Danach habe ich das Hexie-Blümchen appliziert, allerdings mit der Nähmaschine. Das habe ich als einfacher und schneller empfunden. Es besteht natürlich auch die Möglichkeit, die Hexie-Blume von Hand zu applizieren. Die Anleitung dazu findet Ihr bei Katharina auf ihrem Blog.

Neuer Ordner13

Danach habe ich Vorderseite und Rückseite zusammengenäht, und zwar rechts auf rechts gelegt und füßchenbreit ringsum genäht und dabei eine Wendeöffnung gelassen. Sodann habe ich die Ecke abgeschnitten, damit diese besser ausgeformt werden können nach dem Wenden.

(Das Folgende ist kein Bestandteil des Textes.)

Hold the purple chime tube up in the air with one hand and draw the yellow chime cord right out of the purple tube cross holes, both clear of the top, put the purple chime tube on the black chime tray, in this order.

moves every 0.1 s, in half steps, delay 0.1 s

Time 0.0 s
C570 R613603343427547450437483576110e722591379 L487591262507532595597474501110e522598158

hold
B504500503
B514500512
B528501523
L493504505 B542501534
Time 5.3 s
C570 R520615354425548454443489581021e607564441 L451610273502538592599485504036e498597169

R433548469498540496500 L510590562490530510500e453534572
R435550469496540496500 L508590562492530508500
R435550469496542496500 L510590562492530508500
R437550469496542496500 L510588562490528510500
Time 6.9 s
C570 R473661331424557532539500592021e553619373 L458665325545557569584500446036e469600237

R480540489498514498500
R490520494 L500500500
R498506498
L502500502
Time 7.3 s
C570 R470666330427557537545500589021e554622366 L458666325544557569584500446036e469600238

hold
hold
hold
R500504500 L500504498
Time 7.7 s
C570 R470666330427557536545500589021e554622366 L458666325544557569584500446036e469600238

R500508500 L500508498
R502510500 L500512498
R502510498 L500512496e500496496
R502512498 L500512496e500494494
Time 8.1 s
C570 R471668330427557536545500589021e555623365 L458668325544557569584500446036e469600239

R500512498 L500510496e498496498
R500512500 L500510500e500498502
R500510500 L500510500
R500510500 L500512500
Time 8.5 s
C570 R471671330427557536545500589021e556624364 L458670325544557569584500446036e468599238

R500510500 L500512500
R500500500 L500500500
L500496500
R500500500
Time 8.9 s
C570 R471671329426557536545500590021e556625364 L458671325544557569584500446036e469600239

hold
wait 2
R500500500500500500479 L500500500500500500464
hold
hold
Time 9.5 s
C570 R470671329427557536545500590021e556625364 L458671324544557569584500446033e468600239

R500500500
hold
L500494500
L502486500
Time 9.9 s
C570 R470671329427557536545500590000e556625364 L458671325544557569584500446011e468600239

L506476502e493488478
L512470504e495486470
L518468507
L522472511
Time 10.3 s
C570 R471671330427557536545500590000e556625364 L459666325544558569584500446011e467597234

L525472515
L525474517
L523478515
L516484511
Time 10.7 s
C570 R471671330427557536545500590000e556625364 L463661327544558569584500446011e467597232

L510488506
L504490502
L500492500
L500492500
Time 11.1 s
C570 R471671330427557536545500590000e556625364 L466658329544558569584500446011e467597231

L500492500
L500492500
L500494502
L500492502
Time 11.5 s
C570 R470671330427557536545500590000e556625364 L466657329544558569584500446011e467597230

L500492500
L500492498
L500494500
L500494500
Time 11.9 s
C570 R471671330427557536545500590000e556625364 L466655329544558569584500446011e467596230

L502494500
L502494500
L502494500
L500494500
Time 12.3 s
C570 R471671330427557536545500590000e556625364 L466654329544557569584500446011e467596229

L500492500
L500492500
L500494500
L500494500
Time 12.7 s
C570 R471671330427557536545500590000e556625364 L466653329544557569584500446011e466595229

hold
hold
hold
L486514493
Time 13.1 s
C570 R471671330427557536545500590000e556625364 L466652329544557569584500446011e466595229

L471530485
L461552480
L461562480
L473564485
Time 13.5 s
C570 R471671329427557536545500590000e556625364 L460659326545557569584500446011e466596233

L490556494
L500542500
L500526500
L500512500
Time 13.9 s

Dann habe ich das gute Stück gewendet und einmal ringsum knappkantig genäht. Damit war dann auch gleich die Wendeöffnung verschlossen. Hier kann man durchaus auch eine Ziernaht der Nähmaschine verwenden. Zum guten Schluss habe ich in der Mitte das Hexie noch umnäht, um so alle drei Lagen des Untersetzers miteinander zu verbinden. Fertig!

Und schon kann meine Tasse auf ihrem neuen Untersetzer Platz nehmen.

Solltet Ihr auch so schöne Untersetzer für Eure Tassen haben, dann zeigt sie doch einfach mal in den Kommentare. Ich bin gespannt.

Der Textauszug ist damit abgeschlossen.